Add Bedrock embedding support via InvokeModel API#677
Conversation
Implements embedding support for AWS Bedrock using the InvokeModel API, enabling `RubyLLM.embed` to work natively with Bedrock embedding models such as Amazon Titan Text Embeddings V2. - Add Bedrock::Embeddings module with embedding_url, render_embedding_payload, and parse_embedding_response - Override embed in Bedrock provider to handle SigV4 request signing and per-text invocation (InvokeModel accepts one input at a time) - Add amazon.titan-embed-text-v2:0 to EMBEDDING_MODELS test list - Skip custom dimension tests for Bedrock (Titan V2 only supports 256, 512, or 1024)
|
Rubocop failure was upstream from this - I suspect any other PRs that update against main will start failing |
|
We would definitely use this if available, thanks for working on it! |
|
@crmne there's appetite for this. can we get it in? |
|
Ya, I've had a fork of RubyLLM with these same updates for the past 2 months. Would be lovely to see it in main. I was just lazy and never created a PR. Happy that @cgmoore120 was better contributor than me. 😄 |
|
@crmne Any chance this could be merged? |
|
@crmne any chance this could be merged soon? |
…ng-support # Conflicts: # lib/ruby_llm/providers/bedrock.rb
Codecov Report❌ Patch coverage is
Additional details and impacted files@@ Coverage Diff @@
## main #677 +/- ##
==========================================
+ Coverage 82.88% 82.90% +0.02%
==========================================
Files 142 143 +1
Lines 6574 6600 +26
Branches 1148 1150 +2
==========================================
+ Hits 5449 5472 +23
- Misses 663 664 +1
- Partials 462 464 +2 ☔ View full report in Codecov by Harness. 🚀 New features to boost your workflow:
|
The Bedrock embedding integration specs were failing in CI with VCR::Errors::UnhandledHTTPRequestError because no cassettes were ever recorded for amazon.titan-embed-text-v2:0. Record them so the embedding suite passes without live AWS credentials.
2b6c9c4 to
99d21f4
Compare
Bedrock overrides embed at the provider level (it needs per-request SigV4 signing and cannot batch, so it issues one InvokeModel request per text and parses the responses inline).
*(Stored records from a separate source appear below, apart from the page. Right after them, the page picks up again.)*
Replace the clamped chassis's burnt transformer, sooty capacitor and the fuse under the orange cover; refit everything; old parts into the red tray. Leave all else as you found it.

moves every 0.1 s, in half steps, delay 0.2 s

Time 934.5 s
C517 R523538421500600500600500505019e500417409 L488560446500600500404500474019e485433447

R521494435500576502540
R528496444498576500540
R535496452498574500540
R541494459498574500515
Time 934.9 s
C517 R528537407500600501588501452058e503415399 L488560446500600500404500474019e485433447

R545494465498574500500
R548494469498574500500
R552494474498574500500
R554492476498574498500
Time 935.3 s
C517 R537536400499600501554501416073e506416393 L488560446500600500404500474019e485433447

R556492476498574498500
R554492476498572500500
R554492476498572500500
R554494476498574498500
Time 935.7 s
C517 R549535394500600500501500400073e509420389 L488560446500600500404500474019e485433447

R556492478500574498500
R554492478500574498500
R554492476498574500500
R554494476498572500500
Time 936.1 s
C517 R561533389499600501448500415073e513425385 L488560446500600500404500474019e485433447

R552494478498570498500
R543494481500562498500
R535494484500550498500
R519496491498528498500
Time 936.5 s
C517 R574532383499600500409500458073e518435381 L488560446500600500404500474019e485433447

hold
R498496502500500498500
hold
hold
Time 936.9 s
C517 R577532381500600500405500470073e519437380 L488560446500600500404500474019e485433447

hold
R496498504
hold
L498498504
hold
That means the base parse_embedding_response hook is never called, leaving it as dead code. Drop it; embedding_url and render_embedding_payload remain and are used.
b3836a2 to
9ee2a63
Compare
The `.logger` spec reset `RubyLLM.@config`/`@logger` to nil in its `after` hook instead of restoring the originals. Because the AR integration sets `config.model_registry_source` only once (in ActsAs.included at load time), a nil-ed config is rebuilt without that source, so any later spec in the same parallel test-queue worker that relies on the database-backed model registry (acts_as_model registry integration) silently falls back to the JSON registry and fails. Use an around hook that saves and restores the original config/logger so the global state is left untouched. This is order-dependent and only surfaced intermittently under the parallel queue.
|
This also rolls in #815 to address some test flakiness that was encountered trying to get this branch back to green |
|
Woohoo! Does that mean it's close to being merged? |
we can hope |
Summary
RubyLLM.embedto work natively with Bedrock embedding models (e.g. Amazon Titan Text Embeddings V2)Bedrock::Embeddingsmodule following the same pattern as other providers (embedding_url,render_embedding_payload,parse_embedding_response)embedon the Bedrock provider to handle SigV4 request signing and per-text invocation, since InvokeModel accepts one input at a timeamazon.titan-embed-text-v2:0to the embedding test matrixContext
This was previously attempted in #393 (model registry only), which was closed with guidance to combine registry + provider support in a single PR. This PR does that.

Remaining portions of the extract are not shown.